Cooper Companies' Annual General Meeting to take place on 15th of March
CEO Al White's total compensation includes salary of US$925.0k
The overall pay is comparable to the industry average
Cooper Companies' total shareholder return over the past three years was 20% while its EPS was down 6.2% over the past three years
Despite The Cooper Companies, Inc.'s (NYSE:COO) share price growing positively in the past few years, the per-share earnings growth has not grown to investors' expectations, suggesting that there could be other factors at play driving the share price. These concerns will be at the front of shareholders' minds as they go into the AGM coming up on 15th of March. It would also be an opportunity for them to influence management through exercising their voting power on company resolutions, including CEO and executive remuneration, which could impact on firm performance in the future. From what we gathered, we think shareholders should be wary of raising CEO compensation until the company shows some marked improvement.
Comparing The Cooper Companies, Inc.'s CEO Compensation With The Industry
Our data indicates that The Cooper Companies, Inc. has a market capitalization of US$17b, and total annual CEO compensation was reported as US$12m for the year to October 2022. That's just a smallish increase of 6.7% on last year. We think total compensation is more important but our data shows that the CEO salary is lower, at US$925k.
For comparison, other companies in the American Medical Equipment industry with market capitalizations above US$8.0b, reported a median total CEO compensation of US$14m. So it looks like Cooper Companies compensates Al White in line with the median for the industry. Moreover, Al White also holds US$14m worth of Cooper Companies stock directly under their own name, which reveals to us that they have a significant personal stake in the company.
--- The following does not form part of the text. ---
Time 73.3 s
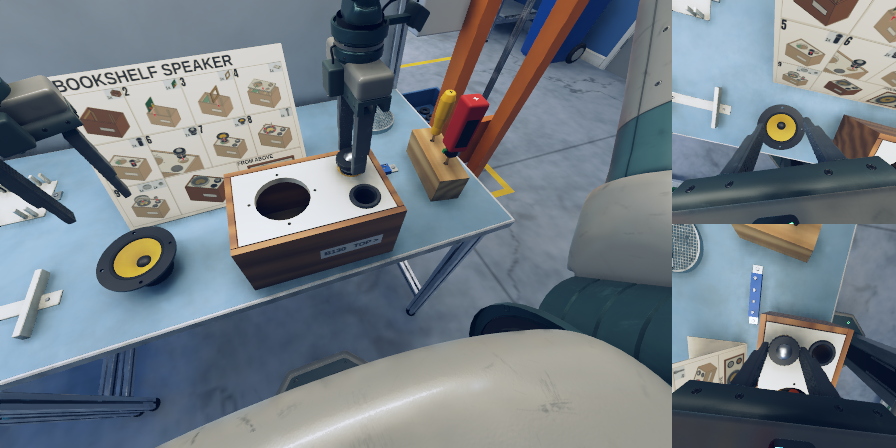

On an industry level, roughly 20% of total compensation represents salary and 80% is other remuneration. It's interesting to note that Cooper Companies allocates a smaller portion of compensation to salary in comparison to the broader industry. If total compensation is slanted towards non-salary benefits, it indicates that CEO pay is linked to company performance.
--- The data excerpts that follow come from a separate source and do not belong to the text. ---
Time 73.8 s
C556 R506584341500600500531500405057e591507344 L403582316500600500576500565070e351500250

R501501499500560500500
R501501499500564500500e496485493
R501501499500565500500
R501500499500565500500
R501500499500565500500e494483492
The Cooper Companies, Inc.'s Growth
Over the last three years, The Cooper Companies, Inc. has shrunk its earnings per share by 6.2% per year. It achieved revenue growth of 12% over the last year.
The decline in EPS is a bit concerning. There's no doubt that the silver lining is that revenue is up. But it isn't sufficiently fast growth to overlook the fact that EPS has gone backwards over three years. So given this relatively weak performance, shareholders would probably not want to see high compensation for the CEO. Historical performance can sometimes be a good indicator on what's coming up next but if you want to peer into the company's future you might be interested in this free visualization of analyst forecasts.
Has The Cooper Companies, Inc. Been A Good Investment?
The Cooper Companies, Inc. has generated a total shareholder return of 20% over three years, so most shareholders would be reasonably content. But they probably don't want to see the CEO paid more than is normal for companies around the same size.
While it's true that shareholders have owned decent returns, it's hard to overlook the lack of earnings growth and this makes us question whether these returns will continue. In the upcoming AGM, shareholders will get the opportunity to discuss any concerns with the board, including those related to CEO remuneration and assess if the board's plan will likely improve performance in the future.
CEO compensation can have a massive impact on performance, but it's just one element. That's why we did some digging and identified 1 warning sign for Cooper Companies that you should be aware of before investing.
Important note: Cooper Companies is an exciting stock, but we understand investors may be looking for an unencumbered balance sheet and blockbuster returns. You might find something better in this list of interesting companies with high ROE and low debt.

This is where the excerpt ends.